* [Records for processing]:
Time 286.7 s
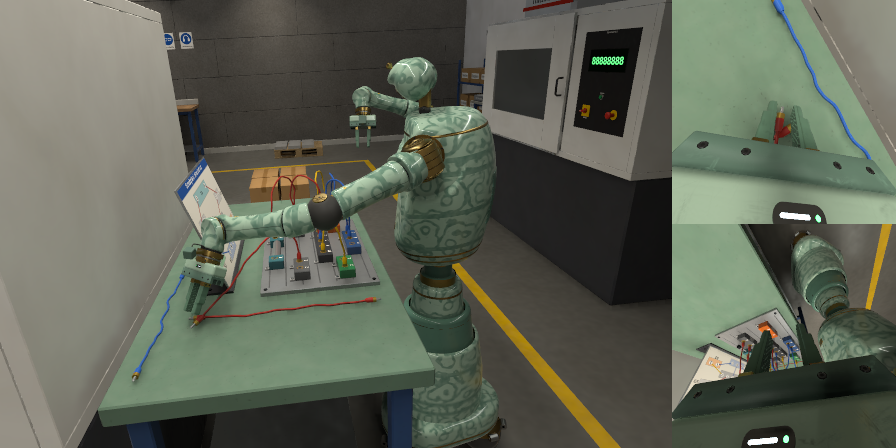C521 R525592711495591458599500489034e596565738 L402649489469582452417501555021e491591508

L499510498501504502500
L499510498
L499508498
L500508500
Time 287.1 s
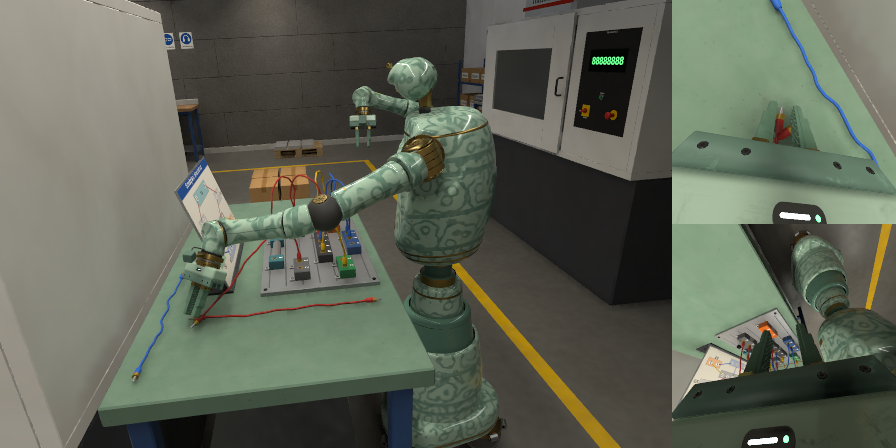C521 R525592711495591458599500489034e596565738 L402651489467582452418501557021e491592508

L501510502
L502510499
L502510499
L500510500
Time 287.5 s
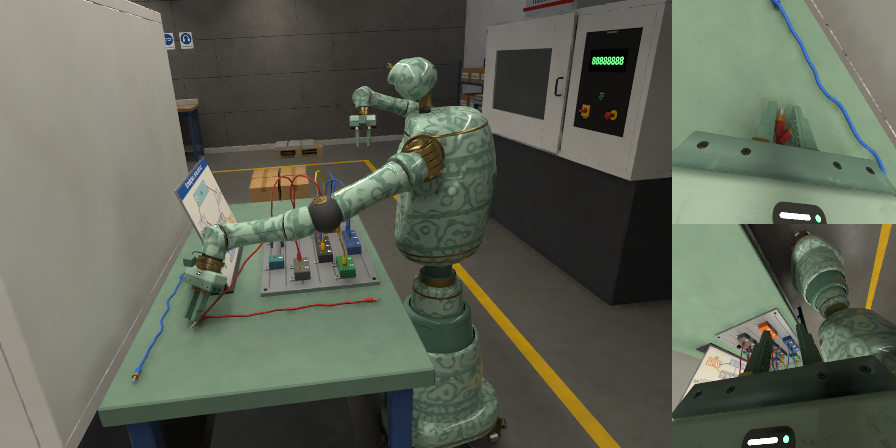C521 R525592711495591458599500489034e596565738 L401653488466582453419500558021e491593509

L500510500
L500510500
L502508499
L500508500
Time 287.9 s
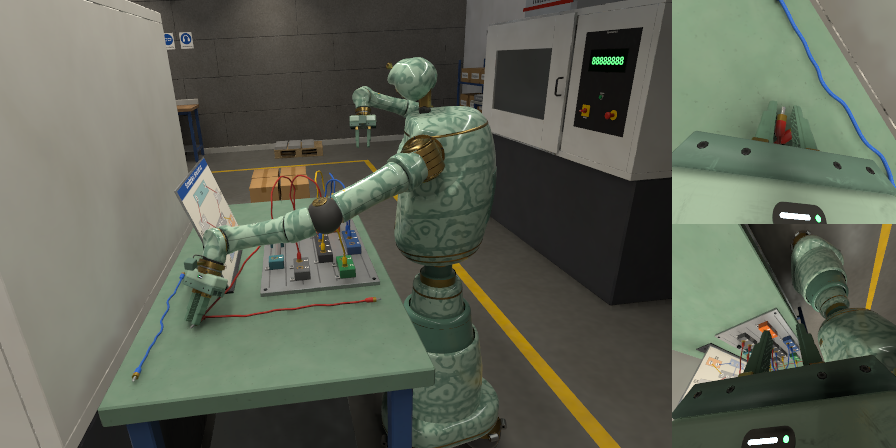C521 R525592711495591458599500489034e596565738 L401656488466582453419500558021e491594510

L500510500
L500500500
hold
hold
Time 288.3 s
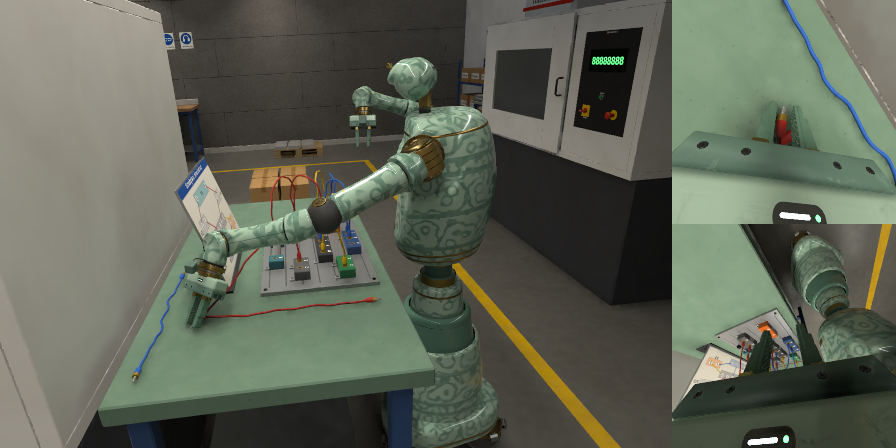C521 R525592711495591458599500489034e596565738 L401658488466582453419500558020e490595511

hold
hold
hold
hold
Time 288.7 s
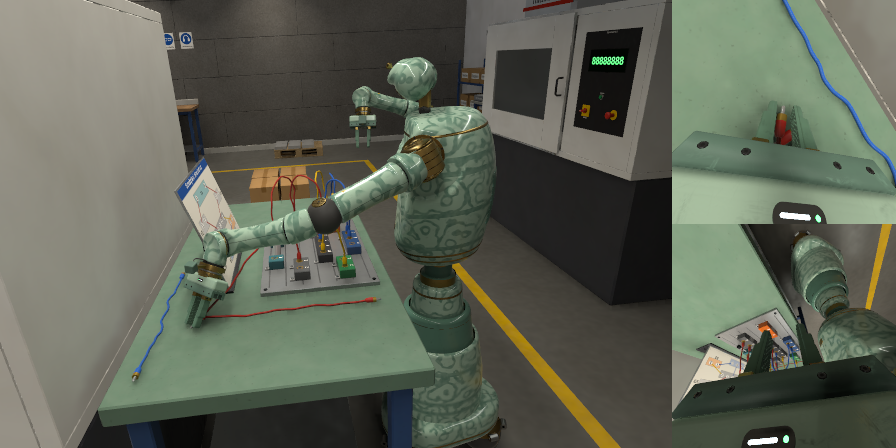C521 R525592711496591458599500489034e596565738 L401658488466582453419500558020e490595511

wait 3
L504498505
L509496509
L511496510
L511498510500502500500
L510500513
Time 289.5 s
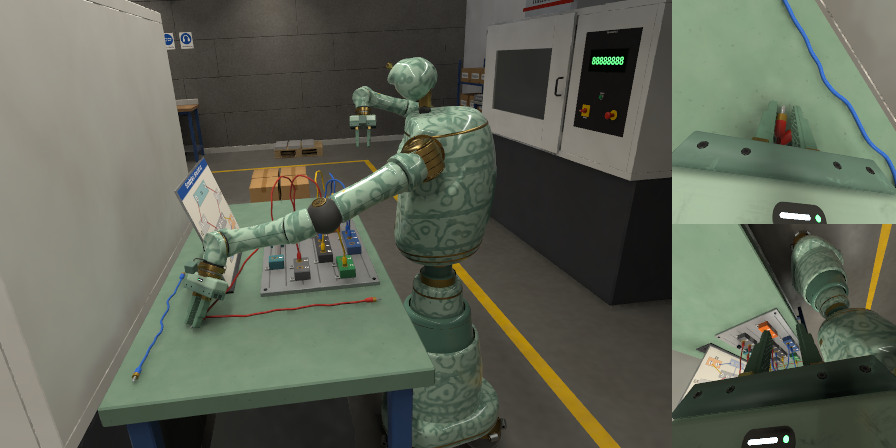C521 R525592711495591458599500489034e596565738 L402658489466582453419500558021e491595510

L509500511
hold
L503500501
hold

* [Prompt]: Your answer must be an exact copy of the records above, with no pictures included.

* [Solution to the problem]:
Time 286.7 s
C521 R525592711495591458599500489034e596565738 L402649489469582452417501555021e491591508

L499510498501504502500
L499510498
L499508498
L500508500
Time 287.1 s
C521 R525592711495591458599500489034e596565738 L402651489467582452418501557021e491592508

L501510502
L502510499
L502510499
L500510500
Time 287.5 s
C521 R525592711495591458599500489034e596565738 L401653488466582453419500558021e491593509

L500510500
L500510500
L502508499
L500508500
Time 287.9 s
C521 R525592711495591458599500489034e596565738 L401656488466582453419500558021e491594510

L500510500
L500500500
hold
hold
Time 288.3 s
C521 R525592711495591458599500489034e596565738 L401658488466582453419500558020e490595511

hold
hold
hold
hold
Time 288.7 s
C521 R525592711496591458599500489034e596565738 L401658488466582453419500558020e490595511

wait 3
L504498505
L509496509
L511496510
L511498510500502500500
L510500513
Time 289.5 s
C521 R525592711495591458599500489034e596565738 L402658489466582453419500558021e491595510

L509500511
hold
L503500501
hold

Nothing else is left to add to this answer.